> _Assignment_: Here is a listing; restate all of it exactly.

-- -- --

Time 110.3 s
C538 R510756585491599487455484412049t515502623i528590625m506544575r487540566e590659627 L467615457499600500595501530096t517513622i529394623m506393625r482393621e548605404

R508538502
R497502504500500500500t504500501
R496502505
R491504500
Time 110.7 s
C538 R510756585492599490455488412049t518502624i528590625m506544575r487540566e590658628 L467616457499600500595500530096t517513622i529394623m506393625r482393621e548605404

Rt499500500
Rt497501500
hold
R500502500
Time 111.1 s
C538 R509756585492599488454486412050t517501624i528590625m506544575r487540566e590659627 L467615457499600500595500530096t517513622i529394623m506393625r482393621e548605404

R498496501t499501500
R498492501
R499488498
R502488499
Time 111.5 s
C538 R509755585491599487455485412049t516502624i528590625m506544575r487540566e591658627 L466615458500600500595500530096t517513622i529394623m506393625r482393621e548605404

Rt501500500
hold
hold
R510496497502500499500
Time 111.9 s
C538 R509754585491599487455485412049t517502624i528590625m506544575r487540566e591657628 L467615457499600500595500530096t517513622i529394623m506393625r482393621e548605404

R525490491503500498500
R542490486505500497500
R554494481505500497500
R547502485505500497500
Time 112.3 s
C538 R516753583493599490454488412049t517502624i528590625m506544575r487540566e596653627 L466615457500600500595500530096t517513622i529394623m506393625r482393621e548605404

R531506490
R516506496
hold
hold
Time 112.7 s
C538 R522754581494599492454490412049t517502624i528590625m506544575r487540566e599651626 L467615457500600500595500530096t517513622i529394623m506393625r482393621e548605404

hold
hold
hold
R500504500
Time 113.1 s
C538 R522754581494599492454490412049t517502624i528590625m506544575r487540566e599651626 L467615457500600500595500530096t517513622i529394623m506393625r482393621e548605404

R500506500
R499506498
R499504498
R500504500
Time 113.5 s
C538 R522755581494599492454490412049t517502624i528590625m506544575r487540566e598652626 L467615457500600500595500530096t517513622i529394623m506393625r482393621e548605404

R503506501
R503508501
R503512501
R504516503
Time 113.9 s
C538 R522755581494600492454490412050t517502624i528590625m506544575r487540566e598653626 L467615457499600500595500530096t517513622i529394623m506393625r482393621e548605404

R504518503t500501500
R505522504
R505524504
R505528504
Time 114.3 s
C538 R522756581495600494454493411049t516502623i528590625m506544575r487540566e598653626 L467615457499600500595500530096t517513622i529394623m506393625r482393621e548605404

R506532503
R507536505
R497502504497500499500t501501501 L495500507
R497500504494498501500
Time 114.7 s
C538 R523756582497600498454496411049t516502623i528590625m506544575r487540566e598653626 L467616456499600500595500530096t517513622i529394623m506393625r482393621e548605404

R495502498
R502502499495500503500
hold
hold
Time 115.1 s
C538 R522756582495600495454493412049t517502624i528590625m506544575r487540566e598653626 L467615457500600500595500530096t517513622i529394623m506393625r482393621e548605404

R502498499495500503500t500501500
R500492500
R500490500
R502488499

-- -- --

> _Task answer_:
Time 110.3 s
C538 R510756585491599487455484412049t515502623i528590625m506544575r487540566e590659627 L467615457499600500595501530096t517513622i529394623m506393625r482393621e548605404

R508538502
R497502504500500500500t504500501
R496502505
R491504500
Time 110.7 s
C538 R510756585492599490455488412049t518502624i528590625m506544575r487540566e590658628 L467616457499600500595500530096t517513622i529394623m506393625r482393621e548605404

Rt499500500
Rt497501500
hold
R500502500
Time 111.1 s
C538 R509756585492599488454486412050t517501624i528590625m506544575r487540566e590659627 L467615457499600500595500530096t517513622i529394623m506393625r482393621e548605404

R498496501t499501500
R498492501
R499488498
R502488499
Time 111.5 s
C538 R509755585491599487455485412049t516502624i528590625m506544575r487540566e591658627 L466615458500600500595500530096t517513622i529394623m506393625r482393621e548605404

Rt501500500
hold
hold
R510496497502500499500
Time 111.9 s
C538 R509754585491599487455485412049t517502624i528590625m506544575r487540566e591657628 L467615457499600500595500530096t517513622i529394623m506393625r482393621e548605404

R525490491503500498500
R542490486505500497500
R554494481505500497500
R547502485505500497500
Time 112.3 s
C538 R516753583493599490454488412049t517502624i528590625m506544575r487540566e596653627 L466615457500600500595500530096t517513622i529394623m506393625r482393621e548605404

R531506490
R516506496
hold
hold
Time 112.7 s
C538 R522754581494599492454490412049t517502624i528590625m506544575r487540566e599651626 L467615457500600500595500530096t517513622i529394623m506393625r482393621e548605404

hold
hold
hold
R500504500
Time 113.1 s
C538 R522754581494599492454490412049t517502624i528590625m506544575r487540566e599651626 L467615457500600500595500530096t517513622i529394623m506393625r482393621e548605404

R500506500
R499506498
R499504498
R500504500
Time 113.5 s
C538 R522755581494599492454490412049t517502624i528590625m506544575r487540566e598652626 L467615457500600500595500530096t517513622i529394623m506393625r482393621e548605404

R503506501
R503508501
R503512501
R504516503
Time 113.9 s
C538 R522755581494600492454490412050t517502624i528590625m506544575r487540566e598653626 L467615457499600500595500530096t517513622i529394623m506393625r482393621e548605404

R504518503t500501500
R505522504
R505524504
R505528504
Time 114.3 s
C538 R522756581495600494454493411049t516502623i528590625m506544575r487540566e598653626 L467615457499600500595500530096t517513622i529394623m506393625r482393621e548605404

R506532503
R507536505
R497502504497500499500t501501501 L495500507
R497500504494498501500
Time 114.7 s
C538 R523756582497600498454496411049t516502623i528590625m506544575r487540566e598653626 L467616456499600500595500530096t517513622i529394623m506393625r482393621e548605404

R495502498
R502502499495500503500
hold
hold
Time 115.1 s
C538 R522756582495600495454493412049t517502624i528590625m506544575r487540566e598653626 L467615457500600500595500530096t517513622i529394623m506393625r482393621e548605404

R502498499495500503500t500501500
R500492500
R500490500
R502488499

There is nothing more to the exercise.